Схватили гробы и отправили все четыре один за другим в реку, в Квирилу… Ребятишки бегут по берегу следом за гробами…
Не выдумывает ли он сам сейчас эти истории? А придумываются ли истории? Возможно это?
… — Был один Иоселиани, дружок, однорукий… Силач такой, что мог поднять и швырнуть человека на целых пять саженей…
Голос Самсона? Ну да, это его собственный голос, это Самсон рассказывает историю своему сыну. Возможно ли — сочинить историю о самом себе?
— Одной рукой? — спрашивает Митуша.
— Одной, конечно, — другой-то ведь у него не было!.. А еще он знал наизусть — не то, что ты! — всего «Витязя в тигровой шкуре». Переписывал от начала до конца, если ему кто закажет. Когда имеретины отправлялись в Картли по торговым делам, горийцы выходили на дорогу, — Самсон затенил глаза рукой, — если во главе имеретин шел однорукий Иоселиани, они уж остерегались ссориться с ними.
— А если его не было?
— Ну, если не было его, тогда…
Померкла картина. Голос умолк.
Не вспомнилось, что он тогда ответил сыну.
…Кажется, что-то связалось. Сцепились какие-то звенья.
— Что же, что?
Ах да! Однорукий Иоселиани и одноглазый человек на свадьбе, что разнял дерущихся.
Один напомнил ему другого.
Нет — это угроза одноглазого убить трех человек вызвала из забвения историю с гробами.
А за ними всплыл и однорукий Иоселиани.
Сошлось!
ЧАСТЬ ПЕРВАЯ
МОЛЧАНИЕ
ИГРАЙТЕ БЕЗ МЕНЯ
Договорились так: Бенедикт и Бату нежданными гостями нагрянут к Геннадию. Визит «старых друзей» приведет Геннадия в неописуемый восторг. Вне себя от радости, он созовет соседей, чтобы разделить с ними свое счастье. Иными словами, он устроит пир и пригласит, во-первых, соседку, которая внушает ему наибольшие опасения, Лолу Карамашвили, имеющую виды на квартиру Самсона, и, во-вторых, уполномоченного по дому Гуту Бегашвили. План принадлежал Геннадию. Если бы Бенедикт просто привел свою племянницу-студентку и с помощью Геннадия поселил ее в одной из комнат Самсона хотя бы в качестве временной жилицы, соседи могли заподозрить недоброе и взбунтоваться.
А так все получилось складно.
— Аллаверды к вам! — Геннадий вручил осушенную им чашу — собственно, чайный стакан — Бенедикту и тут же наполнил его темно-красным вином, — Прошу тост! За здоровье родичей.

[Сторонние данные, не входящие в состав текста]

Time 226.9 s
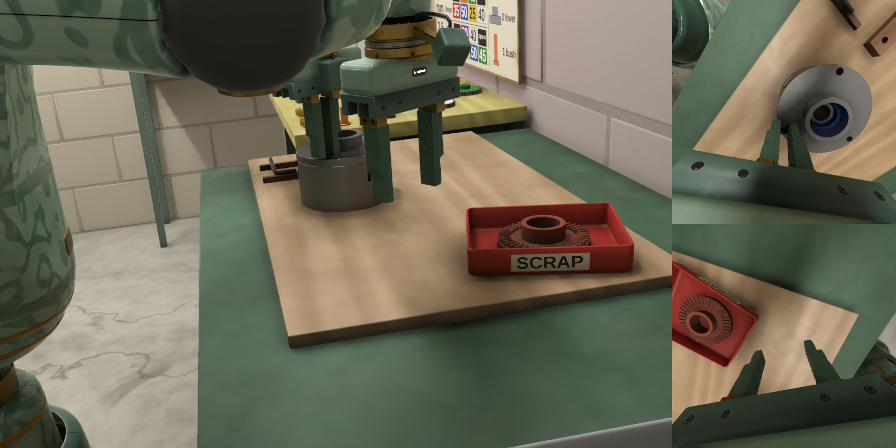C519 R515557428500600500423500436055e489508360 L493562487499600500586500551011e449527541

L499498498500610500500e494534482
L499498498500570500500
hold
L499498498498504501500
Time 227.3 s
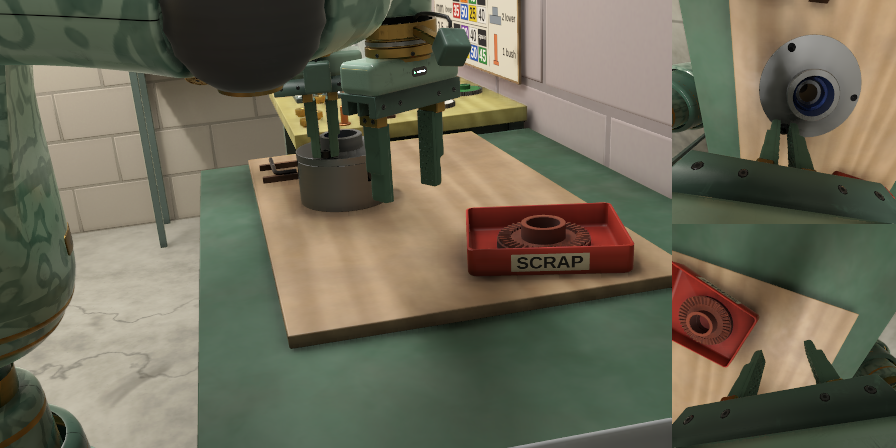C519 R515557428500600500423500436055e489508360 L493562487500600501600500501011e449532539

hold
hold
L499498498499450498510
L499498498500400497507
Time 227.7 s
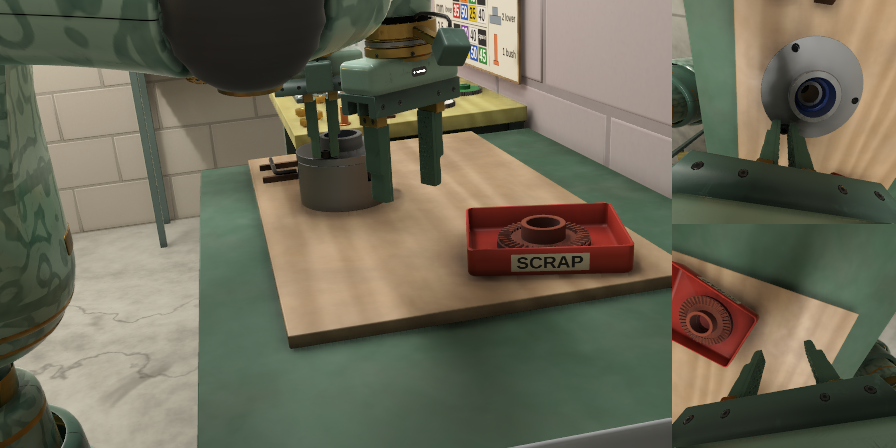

Это был условный знак. Бенедикт, однако, молчал. Он глядел на скатерть перед собой и с горестным видом качал головой, как бы выражая сожаление по поводу какой-то непоправимой ошибки. Бату насторожился, Бенедикт взял его с собой, как обычно, для того, чтобы тот при случае подсказал нужное слово и вывел его из затруднения. Таково было молчаливое соглашение между рассеянным монархом и мудрым министром. Министр весь превратился во внимание. Ему почудилось, что повелитель забыл, к какой военной хитрости решено было прибегнуть на этот раз для присвоения чужой территории. Но царь оказался на высоте. Это была тонкая игра.